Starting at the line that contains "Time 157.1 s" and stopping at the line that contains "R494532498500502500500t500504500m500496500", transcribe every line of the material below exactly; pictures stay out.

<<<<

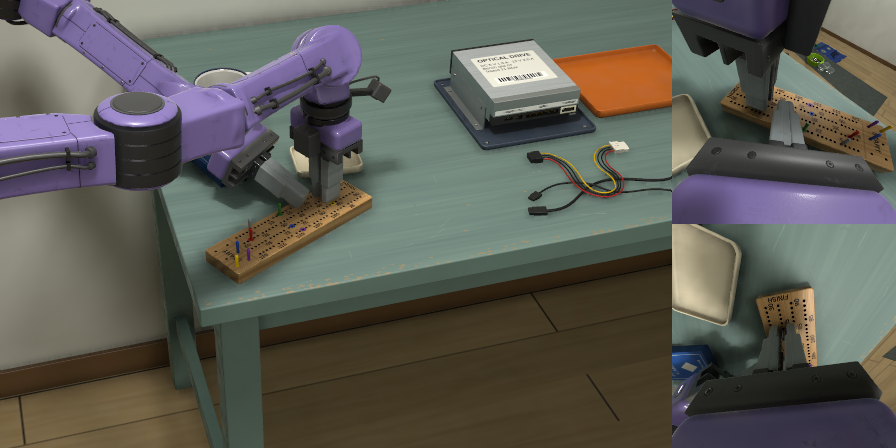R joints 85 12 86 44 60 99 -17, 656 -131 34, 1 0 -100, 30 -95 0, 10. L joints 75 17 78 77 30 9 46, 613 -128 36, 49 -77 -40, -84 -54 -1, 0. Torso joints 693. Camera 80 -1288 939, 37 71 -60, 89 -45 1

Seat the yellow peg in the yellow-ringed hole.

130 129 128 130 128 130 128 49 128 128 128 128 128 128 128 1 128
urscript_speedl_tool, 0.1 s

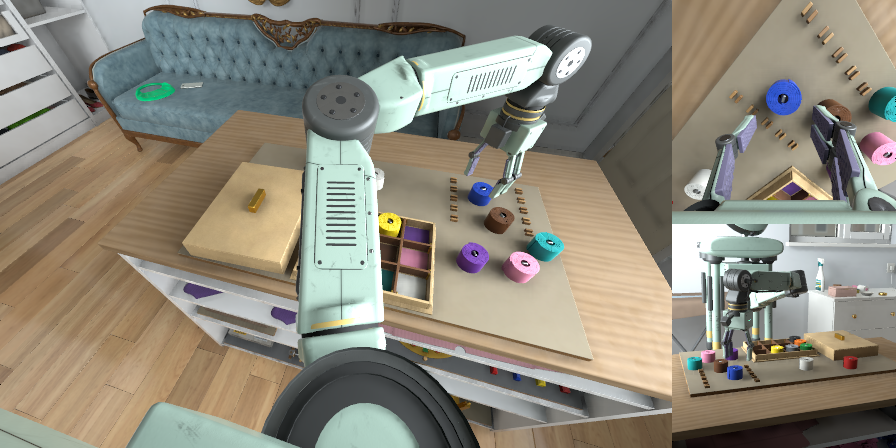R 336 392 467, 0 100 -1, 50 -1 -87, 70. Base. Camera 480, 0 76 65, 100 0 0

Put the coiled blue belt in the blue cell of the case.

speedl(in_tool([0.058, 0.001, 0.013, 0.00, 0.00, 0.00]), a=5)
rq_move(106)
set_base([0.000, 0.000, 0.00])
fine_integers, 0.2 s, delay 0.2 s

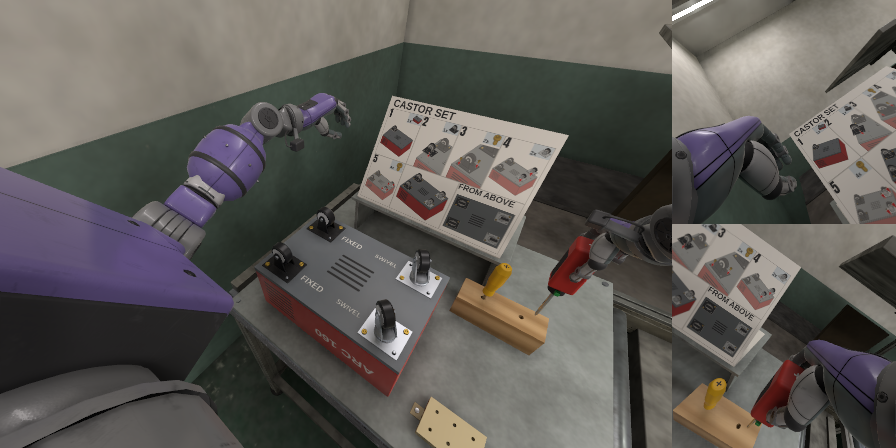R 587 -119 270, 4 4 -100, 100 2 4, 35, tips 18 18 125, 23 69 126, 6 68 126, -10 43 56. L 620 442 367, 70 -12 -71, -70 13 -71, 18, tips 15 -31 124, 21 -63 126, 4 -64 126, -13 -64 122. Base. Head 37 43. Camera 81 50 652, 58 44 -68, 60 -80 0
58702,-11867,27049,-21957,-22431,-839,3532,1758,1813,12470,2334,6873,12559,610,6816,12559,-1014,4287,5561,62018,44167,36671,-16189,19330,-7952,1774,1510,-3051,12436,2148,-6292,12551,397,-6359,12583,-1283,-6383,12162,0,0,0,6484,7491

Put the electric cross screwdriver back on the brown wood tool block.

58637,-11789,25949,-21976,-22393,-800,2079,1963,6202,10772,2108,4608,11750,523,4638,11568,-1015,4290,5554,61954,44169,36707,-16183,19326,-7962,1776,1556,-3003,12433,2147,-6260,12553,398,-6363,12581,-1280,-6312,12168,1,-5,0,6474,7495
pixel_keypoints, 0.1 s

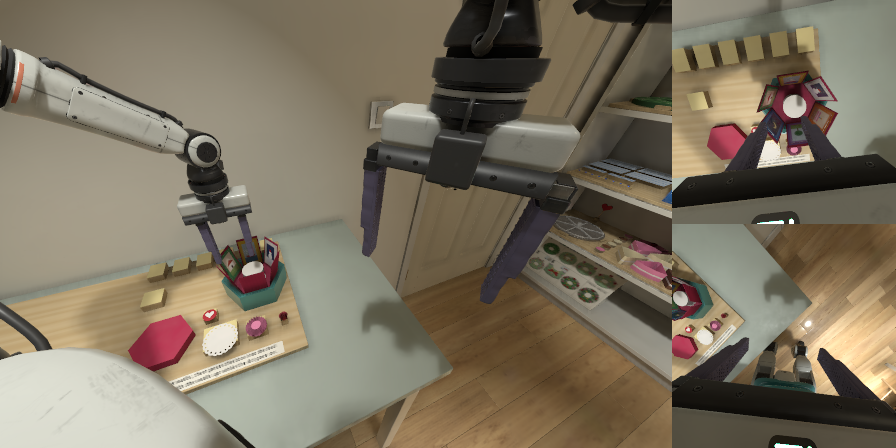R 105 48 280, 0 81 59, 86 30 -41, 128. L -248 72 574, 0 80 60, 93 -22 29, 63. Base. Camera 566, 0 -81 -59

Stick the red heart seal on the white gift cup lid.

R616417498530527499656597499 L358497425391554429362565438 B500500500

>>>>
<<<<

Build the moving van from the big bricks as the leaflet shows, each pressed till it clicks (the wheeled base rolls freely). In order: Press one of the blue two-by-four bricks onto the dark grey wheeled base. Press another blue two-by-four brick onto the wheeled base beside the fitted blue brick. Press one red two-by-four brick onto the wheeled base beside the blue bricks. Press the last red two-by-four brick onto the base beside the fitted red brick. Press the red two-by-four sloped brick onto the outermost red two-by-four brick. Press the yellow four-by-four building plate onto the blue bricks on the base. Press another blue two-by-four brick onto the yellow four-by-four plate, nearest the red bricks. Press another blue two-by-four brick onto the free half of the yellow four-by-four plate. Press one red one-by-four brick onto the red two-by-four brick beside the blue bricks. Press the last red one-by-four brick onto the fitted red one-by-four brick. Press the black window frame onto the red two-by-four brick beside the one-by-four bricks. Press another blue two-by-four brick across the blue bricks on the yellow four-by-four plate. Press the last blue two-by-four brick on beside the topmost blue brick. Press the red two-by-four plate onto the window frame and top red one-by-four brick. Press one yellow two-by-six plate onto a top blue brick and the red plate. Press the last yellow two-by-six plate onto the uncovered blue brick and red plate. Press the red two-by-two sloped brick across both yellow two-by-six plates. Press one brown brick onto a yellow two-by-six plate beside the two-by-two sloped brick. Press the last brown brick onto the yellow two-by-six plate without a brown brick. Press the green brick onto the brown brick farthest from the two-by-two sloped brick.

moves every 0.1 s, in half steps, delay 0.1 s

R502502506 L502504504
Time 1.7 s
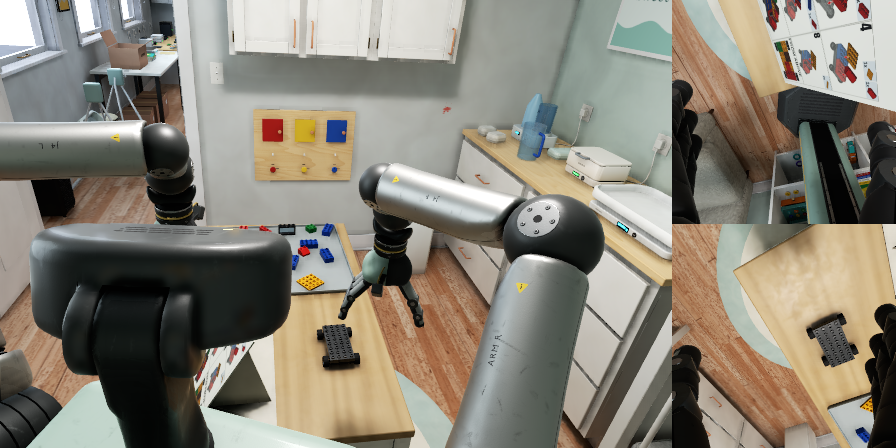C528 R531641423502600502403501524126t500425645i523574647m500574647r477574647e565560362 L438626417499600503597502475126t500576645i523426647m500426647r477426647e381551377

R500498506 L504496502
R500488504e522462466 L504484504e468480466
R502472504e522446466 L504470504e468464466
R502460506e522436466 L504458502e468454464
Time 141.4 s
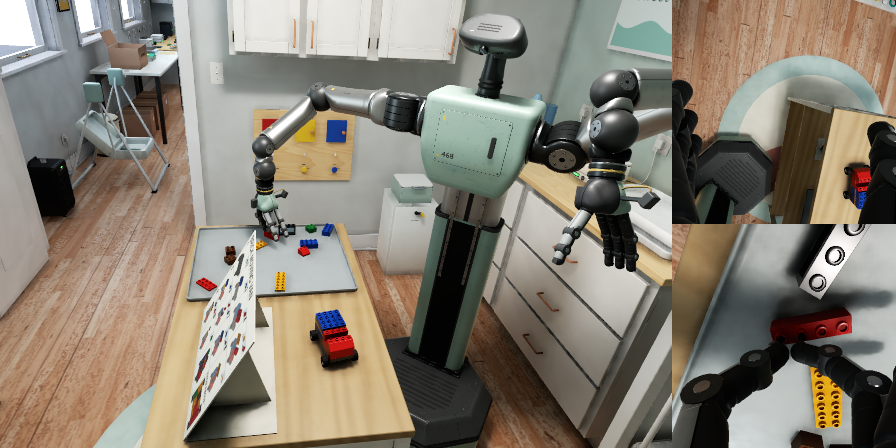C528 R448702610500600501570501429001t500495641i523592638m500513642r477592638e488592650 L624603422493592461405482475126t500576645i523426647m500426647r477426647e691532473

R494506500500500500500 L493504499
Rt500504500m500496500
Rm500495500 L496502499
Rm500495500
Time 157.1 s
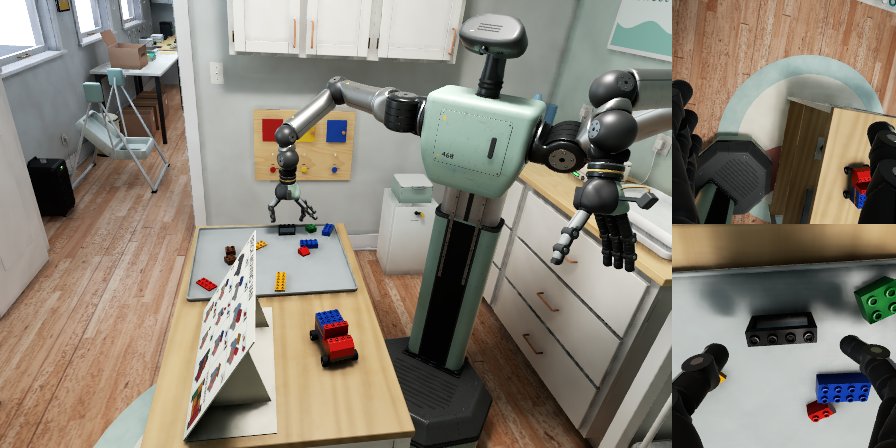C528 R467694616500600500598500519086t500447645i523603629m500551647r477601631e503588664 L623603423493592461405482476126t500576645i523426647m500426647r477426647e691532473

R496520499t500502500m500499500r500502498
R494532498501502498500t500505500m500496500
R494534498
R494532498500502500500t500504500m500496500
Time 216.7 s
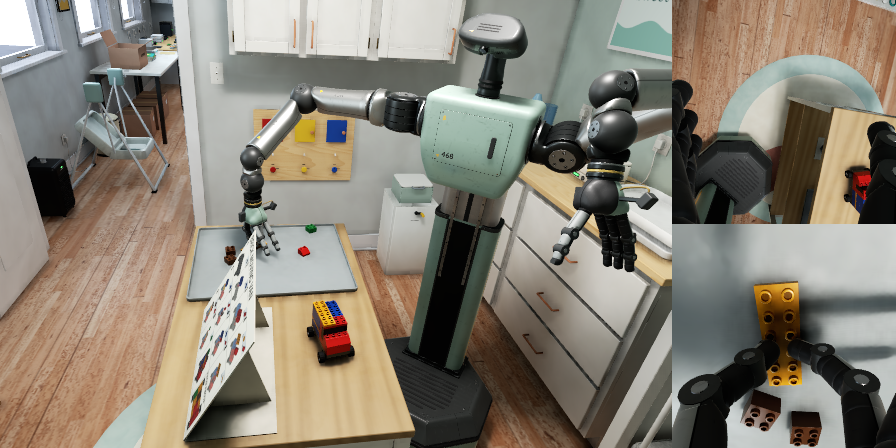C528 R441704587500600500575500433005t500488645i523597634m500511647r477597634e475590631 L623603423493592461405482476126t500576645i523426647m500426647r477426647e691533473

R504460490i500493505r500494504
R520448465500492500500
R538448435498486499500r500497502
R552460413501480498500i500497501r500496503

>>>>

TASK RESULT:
Time 157.1 s
C528 R467694616500600500598500519086t500447645i523603629m500551647r477601631e503588664 L623603423493592461405482476126t500576645i523426647m500426647r477426647e691532473

R496520499t500502500m500499500r500502498
R494532498501502498500t500505500m500496500
R494534498
R494532498500502500500t500504500m500496500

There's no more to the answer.